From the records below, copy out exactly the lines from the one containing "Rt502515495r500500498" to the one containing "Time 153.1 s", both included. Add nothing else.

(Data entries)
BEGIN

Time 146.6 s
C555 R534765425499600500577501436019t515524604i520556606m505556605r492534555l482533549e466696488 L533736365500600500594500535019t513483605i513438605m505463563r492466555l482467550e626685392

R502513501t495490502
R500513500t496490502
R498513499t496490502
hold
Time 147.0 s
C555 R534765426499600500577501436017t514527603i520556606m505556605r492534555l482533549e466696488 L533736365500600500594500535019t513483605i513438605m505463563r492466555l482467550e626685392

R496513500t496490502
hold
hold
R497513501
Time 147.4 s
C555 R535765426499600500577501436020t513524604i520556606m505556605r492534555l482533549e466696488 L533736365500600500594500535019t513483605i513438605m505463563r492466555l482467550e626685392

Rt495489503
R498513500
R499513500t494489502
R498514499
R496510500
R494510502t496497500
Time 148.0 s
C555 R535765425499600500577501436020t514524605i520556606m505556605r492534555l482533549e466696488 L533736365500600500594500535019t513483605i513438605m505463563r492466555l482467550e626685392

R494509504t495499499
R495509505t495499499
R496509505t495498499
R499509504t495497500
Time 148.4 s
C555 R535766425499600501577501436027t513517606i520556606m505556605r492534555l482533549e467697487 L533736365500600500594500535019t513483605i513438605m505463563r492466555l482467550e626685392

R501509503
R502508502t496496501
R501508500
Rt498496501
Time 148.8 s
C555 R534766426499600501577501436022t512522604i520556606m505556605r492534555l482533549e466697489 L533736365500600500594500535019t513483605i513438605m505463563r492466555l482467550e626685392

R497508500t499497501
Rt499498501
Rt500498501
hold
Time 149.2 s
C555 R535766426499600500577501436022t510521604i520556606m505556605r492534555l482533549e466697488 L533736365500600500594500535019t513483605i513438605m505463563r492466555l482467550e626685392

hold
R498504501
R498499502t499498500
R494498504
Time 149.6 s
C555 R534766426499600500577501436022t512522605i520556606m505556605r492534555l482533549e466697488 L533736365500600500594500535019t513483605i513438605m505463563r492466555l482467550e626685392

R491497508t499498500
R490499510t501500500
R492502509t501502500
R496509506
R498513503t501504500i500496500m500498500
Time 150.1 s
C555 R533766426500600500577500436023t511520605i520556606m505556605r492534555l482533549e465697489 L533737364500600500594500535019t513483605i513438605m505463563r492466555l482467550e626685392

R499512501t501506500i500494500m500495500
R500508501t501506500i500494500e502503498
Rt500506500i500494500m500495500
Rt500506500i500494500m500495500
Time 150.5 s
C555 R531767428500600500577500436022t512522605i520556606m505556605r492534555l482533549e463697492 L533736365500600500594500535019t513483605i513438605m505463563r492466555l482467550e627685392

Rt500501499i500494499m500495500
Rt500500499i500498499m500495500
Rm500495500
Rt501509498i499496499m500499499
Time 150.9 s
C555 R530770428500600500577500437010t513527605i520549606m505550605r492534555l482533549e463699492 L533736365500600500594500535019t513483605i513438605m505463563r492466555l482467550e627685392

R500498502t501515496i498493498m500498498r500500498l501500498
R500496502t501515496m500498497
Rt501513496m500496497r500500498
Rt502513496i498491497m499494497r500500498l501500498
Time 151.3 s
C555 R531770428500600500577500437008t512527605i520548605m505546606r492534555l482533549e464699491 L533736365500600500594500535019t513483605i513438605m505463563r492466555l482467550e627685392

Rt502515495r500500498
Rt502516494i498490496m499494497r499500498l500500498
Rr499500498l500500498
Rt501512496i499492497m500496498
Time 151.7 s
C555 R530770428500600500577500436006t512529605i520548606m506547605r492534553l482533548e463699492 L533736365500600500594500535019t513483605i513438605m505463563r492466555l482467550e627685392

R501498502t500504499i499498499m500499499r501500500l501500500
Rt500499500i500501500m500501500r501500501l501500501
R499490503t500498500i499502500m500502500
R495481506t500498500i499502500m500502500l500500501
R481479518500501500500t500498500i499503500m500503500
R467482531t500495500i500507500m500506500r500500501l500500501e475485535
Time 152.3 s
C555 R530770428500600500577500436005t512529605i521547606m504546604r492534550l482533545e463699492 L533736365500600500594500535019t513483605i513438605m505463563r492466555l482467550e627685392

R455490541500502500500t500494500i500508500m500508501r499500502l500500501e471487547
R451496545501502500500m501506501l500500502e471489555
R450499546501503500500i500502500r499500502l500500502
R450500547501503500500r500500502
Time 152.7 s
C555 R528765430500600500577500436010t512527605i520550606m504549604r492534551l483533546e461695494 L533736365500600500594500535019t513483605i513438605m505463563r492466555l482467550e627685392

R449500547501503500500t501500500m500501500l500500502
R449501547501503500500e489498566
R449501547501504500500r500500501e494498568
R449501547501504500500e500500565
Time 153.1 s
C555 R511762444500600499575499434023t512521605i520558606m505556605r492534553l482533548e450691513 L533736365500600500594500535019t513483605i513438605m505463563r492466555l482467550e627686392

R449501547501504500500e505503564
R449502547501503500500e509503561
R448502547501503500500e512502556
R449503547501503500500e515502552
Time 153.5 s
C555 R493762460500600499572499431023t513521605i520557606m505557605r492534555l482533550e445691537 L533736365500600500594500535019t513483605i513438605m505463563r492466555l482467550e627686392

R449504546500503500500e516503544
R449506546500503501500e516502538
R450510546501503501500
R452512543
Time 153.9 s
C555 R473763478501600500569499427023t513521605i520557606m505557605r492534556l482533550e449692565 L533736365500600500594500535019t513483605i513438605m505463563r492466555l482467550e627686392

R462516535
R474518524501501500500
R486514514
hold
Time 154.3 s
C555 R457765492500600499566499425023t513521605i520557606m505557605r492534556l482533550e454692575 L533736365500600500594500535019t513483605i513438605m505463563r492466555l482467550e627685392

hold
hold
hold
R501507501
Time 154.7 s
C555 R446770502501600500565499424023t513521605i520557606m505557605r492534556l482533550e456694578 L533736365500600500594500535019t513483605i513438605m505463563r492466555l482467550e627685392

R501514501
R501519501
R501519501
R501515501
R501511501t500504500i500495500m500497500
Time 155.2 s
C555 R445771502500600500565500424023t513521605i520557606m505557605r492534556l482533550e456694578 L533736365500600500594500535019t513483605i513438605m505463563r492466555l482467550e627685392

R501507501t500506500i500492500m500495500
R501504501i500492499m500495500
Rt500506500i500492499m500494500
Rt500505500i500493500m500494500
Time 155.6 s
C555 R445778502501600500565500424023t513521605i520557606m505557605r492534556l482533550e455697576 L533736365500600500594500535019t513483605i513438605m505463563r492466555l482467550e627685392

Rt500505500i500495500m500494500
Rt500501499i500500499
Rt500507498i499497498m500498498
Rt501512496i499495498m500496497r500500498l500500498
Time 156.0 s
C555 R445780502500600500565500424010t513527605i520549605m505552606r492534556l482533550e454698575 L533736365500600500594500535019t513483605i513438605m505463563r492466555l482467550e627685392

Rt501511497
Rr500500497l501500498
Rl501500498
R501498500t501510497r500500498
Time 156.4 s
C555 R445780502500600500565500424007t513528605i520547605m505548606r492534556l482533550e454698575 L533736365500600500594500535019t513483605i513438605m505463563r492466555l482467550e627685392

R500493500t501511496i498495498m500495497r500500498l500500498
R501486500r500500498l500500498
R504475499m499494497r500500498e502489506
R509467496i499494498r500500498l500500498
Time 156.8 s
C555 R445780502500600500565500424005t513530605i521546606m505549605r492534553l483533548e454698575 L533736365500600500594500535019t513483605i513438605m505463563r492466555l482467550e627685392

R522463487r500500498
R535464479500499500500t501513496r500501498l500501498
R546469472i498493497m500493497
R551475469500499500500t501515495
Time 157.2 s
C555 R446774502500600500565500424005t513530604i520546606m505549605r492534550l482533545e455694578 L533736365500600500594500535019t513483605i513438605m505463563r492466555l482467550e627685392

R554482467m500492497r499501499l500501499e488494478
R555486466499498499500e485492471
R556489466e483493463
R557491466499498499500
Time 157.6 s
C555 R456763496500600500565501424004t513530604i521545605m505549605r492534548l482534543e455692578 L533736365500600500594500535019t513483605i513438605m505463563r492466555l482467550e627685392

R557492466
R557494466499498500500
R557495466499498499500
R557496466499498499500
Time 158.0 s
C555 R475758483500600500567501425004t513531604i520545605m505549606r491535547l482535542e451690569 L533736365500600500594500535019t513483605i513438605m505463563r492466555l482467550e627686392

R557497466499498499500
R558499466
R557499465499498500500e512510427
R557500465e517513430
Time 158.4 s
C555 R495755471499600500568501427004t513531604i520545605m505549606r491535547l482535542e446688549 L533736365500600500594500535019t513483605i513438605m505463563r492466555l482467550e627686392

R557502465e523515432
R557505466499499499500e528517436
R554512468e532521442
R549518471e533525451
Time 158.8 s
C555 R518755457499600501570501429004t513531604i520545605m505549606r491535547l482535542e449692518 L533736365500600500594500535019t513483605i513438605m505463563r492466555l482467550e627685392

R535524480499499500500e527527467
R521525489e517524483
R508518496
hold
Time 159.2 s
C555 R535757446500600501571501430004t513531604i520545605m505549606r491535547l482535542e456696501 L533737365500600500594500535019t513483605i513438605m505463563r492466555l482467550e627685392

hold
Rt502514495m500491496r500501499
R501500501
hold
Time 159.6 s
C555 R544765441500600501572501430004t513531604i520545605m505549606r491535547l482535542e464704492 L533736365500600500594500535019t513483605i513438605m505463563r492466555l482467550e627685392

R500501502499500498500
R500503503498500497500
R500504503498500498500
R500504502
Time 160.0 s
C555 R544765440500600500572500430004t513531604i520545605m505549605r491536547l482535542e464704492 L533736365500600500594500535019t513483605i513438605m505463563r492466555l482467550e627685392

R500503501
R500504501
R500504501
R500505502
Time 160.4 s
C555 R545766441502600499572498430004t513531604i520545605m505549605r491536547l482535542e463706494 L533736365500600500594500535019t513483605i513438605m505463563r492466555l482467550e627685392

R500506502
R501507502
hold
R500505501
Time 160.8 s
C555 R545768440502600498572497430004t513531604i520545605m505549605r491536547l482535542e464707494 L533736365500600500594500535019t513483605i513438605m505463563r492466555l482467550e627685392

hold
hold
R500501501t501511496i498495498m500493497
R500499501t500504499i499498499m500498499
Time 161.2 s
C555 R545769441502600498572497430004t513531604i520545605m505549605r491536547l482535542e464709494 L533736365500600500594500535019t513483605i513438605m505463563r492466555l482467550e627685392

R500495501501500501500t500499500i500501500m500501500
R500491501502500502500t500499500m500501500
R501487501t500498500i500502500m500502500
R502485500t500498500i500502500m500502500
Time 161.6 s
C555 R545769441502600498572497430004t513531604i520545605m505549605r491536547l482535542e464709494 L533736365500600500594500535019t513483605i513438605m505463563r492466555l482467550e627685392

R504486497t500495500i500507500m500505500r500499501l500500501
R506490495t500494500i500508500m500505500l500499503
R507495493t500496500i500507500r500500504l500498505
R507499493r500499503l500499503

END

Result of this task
Rt502515495r500500498
Rt502516494i498490496m499494497r499500498l500500498
Rr499500498l500500498
Rt501512496i499492497m500496498
Time 151.7 s
C555 R530770428500600500577500436006t512529605i520548606m506547605r492534553l482533548e463699492 L533736365500600500594500535019t513483605i513438605m505463563r492466555l482467550e627685392

R501498502t500504499i499498499m500499499r501500500l501500500
Rt500499500i500501500m500501500r501500501l501500501
R499490503t500498500i499502500m500502500
R495481506t500498500i499502500m500502500l500500501
R481479518500501500500t500498500i499503500m500503500
R467482531t500495500i500507500m500506500r500500501l500500501e475485535
Time 152.3 s
C555 R530770428500600500577500436005t512529605i521547606m504546604r492534550l482533545e463699492 L533736365500600500594500535019t513483605i513438605m505463563r492466555l482467550e627685392

R455490541500502500500t500494500i500508500m500508501r499500502l500500501e471487547
R451496545501502500500m501506501l500500502e471489555
R450499546501503500500i500502500r499500502l500500502
R450500547501503500500r500500502
Time 152.7 s
C555 R528765430500600500577500436010t512527605i520550606m504549604r492534551l483533546e461695494 L533736365500600500594500535019t513483605i513438605m505463563r492466555l482467550e627685392

R449500547501503500500t501500500m500501500l500500502
R449501547501503500500e489498566
R449501547501504500500r500500501e494498568
R449501547501504500500e500500565
Time 153.1 s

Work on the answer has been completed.